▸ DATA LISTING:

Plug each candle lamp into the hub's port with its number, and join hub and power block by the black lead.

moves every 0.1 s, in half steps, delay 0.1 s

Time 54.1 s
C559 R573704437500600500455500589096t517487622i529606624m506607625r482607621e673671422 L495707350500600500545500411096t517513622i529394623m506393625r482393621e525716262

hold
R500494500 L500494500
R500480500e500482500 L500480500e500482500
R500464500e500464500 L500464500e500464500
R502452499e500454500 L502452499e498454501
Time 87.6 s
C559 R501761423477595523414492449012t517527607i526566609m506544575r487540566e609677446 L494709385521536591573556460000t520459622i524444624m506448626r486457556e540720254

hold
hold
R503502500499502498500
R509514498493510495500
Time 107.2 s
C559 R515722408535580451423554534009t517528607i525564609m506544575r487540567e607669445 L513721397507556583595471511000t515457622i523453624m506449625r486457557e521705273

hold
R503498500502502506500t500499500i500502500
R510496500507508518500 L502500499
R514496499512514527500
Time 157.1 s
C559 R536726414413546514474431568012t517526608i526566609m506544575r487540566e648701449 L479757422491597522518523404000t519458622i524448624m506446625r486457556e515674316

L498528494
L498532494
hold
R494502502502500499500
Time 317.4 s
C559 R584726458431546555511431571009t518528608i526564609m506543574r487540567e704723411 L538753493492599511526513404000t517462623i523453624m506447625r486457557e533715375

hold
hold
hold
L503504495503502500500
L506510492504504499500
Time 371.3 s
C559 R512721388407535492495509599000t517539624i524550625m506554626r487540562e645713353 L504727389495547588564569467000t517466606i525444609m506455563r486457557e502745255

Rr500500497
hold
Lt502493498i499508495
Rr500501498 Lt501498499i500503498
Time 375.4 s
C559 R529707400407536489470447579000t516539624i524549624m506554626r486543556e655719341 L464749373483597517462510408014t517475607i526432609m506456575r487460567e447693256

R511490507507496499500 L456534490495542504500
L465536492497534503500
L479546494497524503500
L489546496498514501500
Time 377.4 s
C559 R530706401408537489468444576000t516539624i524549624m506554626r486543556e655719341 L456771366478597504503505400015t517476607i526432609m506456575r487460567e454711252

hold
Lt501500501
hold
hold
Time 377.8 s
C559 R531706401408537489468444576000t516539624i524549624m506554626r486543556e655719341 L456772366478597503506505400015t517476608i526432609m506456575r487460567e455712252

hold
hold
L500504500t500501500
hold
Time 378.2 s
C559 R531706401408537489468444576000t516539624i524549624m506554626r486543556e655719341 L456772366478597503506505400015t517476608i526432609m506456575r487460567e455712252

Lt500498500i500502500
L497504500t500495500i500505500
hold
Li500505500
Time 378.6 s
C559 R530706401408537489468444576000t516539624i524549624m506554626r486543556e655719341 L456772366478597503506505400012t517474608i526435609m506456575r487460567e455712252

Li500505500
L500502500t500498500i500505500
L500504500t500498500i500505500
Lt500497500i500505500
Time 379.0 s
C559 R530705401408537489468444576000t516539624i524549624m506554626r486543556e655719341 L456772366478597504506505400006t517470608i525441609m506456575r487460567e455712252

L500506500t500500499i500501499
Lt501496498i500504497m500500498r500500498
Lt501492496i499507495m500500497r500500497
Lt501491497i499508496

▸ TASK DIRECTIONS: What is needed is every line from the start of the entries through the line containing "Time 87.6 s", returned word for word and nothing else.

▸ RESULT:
Plug each candle lamp into the hub's port with its number, and join hub and power block by the black lead.

moves every 0.1 s, in half steps, delay 0.1 s

Time 54.1 s
C559 R573704437500600500455500589096t517487622i529606624m506607625r482607621e673671422 L495707350500600500545500411096t517513622i529394623m506393625r482393621e525716262

hold
R500494500 L500494500
R500480500e500482500 L500480500e500482500
R500464500e500464500 L500464500e500464500
R502452499e500454500 L502452499e498454501
Time 87.6 s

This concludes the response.